NEW YORK – Investigators from 23andMe and GlaxoSmithKline have delved into direct-to-consumer genetic data for research-consented 23andMe customers to find new genetic contributors for a handful of rare diseases.
Although rare diseases each affect fewer than 200,000 individuals apiece in the US, the sheer number of these conditions — approaching 7,000 so far — make rare diseases collectively common, Suyash Shringarpure, a senior scientist in statistical genetics with 23andMe, explained during a presentation at the American Society of Human Genetics virtual annual meeting on Tuesday.
"An estimated 30 million people are affected by rare diseases in the US," he noted, adding that approved treatments are available for just a small fraction of the rare diseases that make up these diagnoses, on the order of 5 percent.
In an attempt to find new disease culprits and corresponding treatment strategies, the team turned to 23andMe's massive customer set. Of the company's 11 million or so genotyped users, Shringarpure noted that around 80 percent are consented to participate in research, with tens of thousands of client surveys rolling in each day.
The current genome-wide association analyses focused on 33 diseases and involved 1.6 million genotyped 23andMe study participants with relevant self-reported data, the researchers reported, including 19,084 rare disease cases. The results, outlined in a MedRxiv preprint posted in mid-June of this year, reproduced 29 documented rare disease associations with effect sizes similar to those in published GWAS for corresponding conditions.
But the team also uncovered significant associations at five new loci for three of the conditions: Duane retraction syndrome, a developmental eye movement disorder marked by lower-than-usual lateral eye movement capabilities; a benign tumor in the auditory-sensory system known as vestibular schwannoma; and spontaneous pneumothorax, a condition marked by sudden lung collapse.
When the team attempted to replicate the associations with genotypes for nearly 5 million individuals of European ancestry from the UK Biobank effort, it successfully validated associations involving variants at three loci, and saw other more tenuous associations showing the same directional effects at the remaining two loci. Similarly, three of the new loci were more closely linked to the condition in question in a follow-up cross-ancestry analysis that included individuals from non-European backgrounds.

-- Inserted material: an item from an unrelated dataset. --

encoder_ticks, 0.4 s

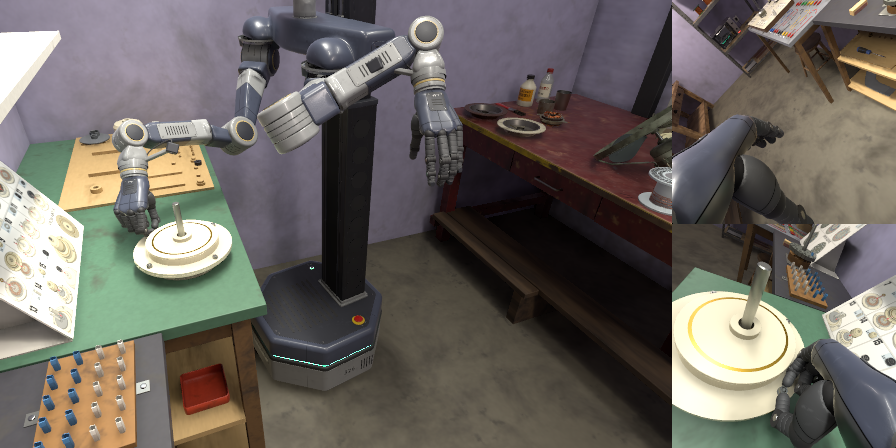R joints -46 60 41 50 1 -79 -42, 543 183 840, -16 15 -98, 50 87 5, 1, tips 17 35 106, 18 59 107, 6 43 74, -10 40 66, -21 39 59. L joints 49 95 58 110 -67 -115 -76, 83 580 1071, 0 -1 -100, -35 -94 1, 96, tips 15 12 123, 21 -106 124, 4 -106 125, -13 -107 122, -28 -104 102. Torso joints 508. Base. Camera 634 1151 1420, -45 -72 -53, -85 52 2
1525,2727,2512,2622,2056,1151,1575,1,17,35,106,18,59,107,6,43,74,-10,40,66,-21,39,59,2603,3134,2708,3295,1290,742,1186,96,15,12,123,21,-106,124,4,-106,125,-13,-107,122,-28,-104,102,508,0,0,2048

For Duane retraction syndrome, for example, the investigators tracked down two distinct loci with significant ties to the condition: sites in or around the OLIG1 and OLIG2 genes that seem to be required for typical eye development in animal models.
On the other hand, the search for vestibular schwannoma contributors led to significant associations at a locus near two genes implicated in a range of other cancer types, namely CDKN2A and CDKN2B, Shringarpure reported, while spontaneous pneumothorax coincided with variants at three previously unreported risk loci, including two parts of the genome implicated in lung function.
"Our results show that self-reported rare disease data is a viable method for discovering genetic associations for rare diseases," the authors wrote in an abstract accompanying the ASHG presentation. "With increasing sample size and diverse imputation reference panels, we may also be able to study rare diseases more widely in multiple populations and improve our understanding of the trans-ethnic genetic architecture of these diseases."
Based on the results so far, the 23andMe team hopes to do similar GWAS on a broader set of rare diseases as additional participant survey data accumulates, including analyses on conditions such as idiopathic pulmonary fibrosis or systemic sclerosis, to better understand disease biology and uncover potential therapeutic strategies.
"As we discover more and more of these associations, we may be able to find associations which tell us about how specific genes are affecting disease and whether we can develop drugs that act against that disease-causing mechanism," Shringarpure said.